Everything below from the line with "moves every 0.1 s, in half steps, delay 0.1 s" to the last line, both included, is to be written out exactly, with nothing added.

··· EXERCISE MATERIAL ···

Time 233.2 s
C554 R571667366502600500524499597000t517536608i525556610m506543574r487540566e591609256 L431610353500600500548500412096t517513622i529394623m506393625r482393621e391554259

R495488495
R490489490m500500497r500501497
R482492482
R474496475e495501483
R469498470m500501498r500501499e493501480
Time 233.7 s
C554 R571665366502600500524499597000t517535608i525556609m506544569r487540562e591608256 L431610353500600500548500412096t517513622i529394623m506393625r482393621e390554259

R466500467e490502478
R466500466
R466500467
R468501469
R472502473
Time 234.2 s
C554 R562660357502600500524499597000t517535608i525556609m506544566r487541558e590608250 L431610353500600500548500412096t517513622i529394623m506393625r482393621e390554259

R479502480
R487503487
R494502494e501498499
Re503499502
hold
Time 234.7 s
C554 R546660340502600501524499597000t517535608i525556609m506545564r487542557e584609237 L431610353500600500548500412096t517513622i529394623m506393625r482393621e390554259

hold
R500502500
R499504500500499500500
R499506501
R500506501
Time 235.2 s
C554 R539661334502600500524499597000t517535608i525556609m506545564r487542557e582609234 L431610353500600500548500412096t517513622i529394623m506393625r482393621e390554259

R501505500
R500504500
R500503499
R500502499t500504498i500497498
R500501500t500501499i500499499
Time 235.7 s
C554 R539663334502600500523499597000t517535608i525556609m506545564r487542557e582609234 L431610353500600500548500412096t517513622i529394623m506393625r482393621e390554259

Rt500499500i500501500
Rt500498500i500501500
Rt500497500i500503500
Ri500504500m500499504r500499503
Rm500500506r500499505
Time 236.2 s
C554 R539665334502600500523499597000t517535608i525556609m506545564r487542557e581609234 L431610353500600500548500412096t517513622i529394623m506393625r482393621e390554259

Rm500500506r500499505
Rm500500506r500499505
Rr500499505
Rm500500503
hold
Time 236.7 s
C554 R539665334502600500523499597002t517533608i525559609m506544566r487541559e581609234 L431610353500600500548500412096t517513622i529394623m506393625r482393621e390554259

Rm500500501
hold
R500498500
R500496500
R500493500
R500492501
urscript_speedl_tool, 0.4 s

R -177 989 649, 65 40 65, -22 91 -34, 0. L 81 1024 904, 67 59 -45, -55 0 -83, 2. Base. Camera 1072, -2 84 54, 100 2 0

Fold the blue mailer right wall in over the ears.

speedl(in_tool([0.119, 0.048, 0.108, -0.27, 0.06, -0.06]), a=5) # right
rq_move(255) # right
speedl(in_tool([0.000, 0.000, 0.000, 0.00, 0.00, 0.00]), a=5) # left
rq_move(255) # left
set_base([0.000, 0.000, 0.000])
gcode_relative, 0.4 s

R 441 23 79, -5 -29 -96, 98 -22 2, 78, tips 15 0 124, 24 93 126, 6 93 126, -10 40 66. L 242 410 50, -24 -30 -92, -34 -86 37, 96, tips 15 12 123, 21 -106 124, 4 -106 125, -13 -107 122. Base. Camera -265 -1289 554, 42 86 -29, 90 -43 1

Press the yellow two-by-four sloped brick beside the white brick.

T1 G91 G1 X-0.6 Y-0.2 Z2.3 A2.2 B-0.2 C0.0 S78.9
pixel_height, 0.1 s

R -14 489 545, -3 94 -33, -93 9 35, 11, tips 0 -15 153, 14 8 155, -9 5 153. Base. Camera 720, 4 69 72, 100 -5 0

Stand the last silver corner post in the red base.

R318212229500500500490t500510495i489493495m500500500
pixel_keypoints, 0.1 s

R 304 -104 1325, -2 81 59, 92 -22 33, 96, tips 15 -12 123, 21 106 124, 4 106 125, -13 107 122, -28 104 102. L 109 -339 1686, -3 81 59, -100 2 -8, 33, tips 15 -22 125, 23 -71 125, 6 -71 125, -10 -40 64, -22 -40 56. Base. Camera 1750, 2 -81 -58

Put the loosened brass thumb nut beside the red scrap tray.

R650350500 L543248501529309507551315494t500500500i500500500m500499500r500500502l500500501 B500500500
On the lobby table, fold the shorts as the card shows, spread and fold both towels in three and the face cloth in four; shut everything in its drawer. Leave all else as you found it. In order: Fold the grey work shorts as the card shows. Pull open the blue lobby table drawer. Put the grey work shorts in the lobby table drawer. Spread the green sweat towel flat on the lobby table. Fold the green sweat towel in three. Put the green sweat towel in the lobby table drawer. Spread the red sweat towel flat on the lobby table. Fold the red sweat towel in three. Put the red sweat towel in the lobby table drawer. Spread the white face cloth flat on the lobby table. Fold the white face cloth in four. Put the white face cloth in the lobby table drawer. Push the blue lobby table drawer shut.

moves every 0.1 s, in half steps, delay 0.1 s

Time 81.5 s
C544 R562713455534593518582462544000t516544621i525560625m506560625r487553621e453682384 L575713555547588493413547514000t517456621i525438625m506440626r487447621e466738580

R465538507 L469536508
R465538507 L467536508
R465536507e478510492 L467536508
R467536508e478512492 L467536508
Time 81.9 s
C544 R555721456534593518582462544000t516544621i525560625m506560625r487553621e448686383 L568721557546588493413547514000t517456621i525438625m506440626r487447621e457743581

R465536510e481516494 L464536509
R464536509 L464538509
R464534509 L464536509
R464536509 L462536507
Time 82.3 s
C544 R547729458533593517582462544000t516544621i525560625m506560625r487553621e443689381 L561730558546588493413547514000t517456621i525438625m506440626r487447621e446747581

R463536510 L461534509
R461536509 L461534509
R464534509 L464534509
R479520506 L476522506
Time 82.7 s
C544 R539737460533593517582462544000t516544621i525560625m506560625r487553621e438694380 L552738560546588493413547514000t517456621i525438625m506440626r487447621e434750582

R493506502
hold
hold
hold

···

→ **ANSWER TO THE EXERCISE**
moves every 0.1 s, in half steps, delay 0.1 s

Time 81.5 s
C544 R562713455534593518582462544000t516544621i525560625m506560625r487553621e453682384 L575713555547588493413547514000t517456621i525438625m506440626r487447621e466738580

R465538507 L469536508
R465538507 L467536508
R465536507e478510492 L467536508
R467536508e478512492 L467536508
Time 81.9 s
C544 R555721456534593518582462544000t516544621i525560625m506560625r487553621e448686383 L568721557546588493413547514000t517456621i525438625m506440626r487447621e457743581

R465536510e481516494 L464536509
R464536509 L464538509
R464534509 L464536509
R464536509 L462536507
Time 82.3 s
C544 R547729458533593517582462544000t516544621i525560625m506560625r487553621e443689381 L561730558546588493413547514000t517456621i525438625m506440626r487447621e446747581

R463536510 L461534509
R461536509 L461534509
R464534509 L464534509
R479520506 L476522506
Time 82.7 s
C544 R539737460533593517582462544000t516544621i525560625m506560625r487553621e438694380 L552738560546588493413547514000t517456621i525438625m506440626r487447621e434750582

R493506502
hold
hold
hold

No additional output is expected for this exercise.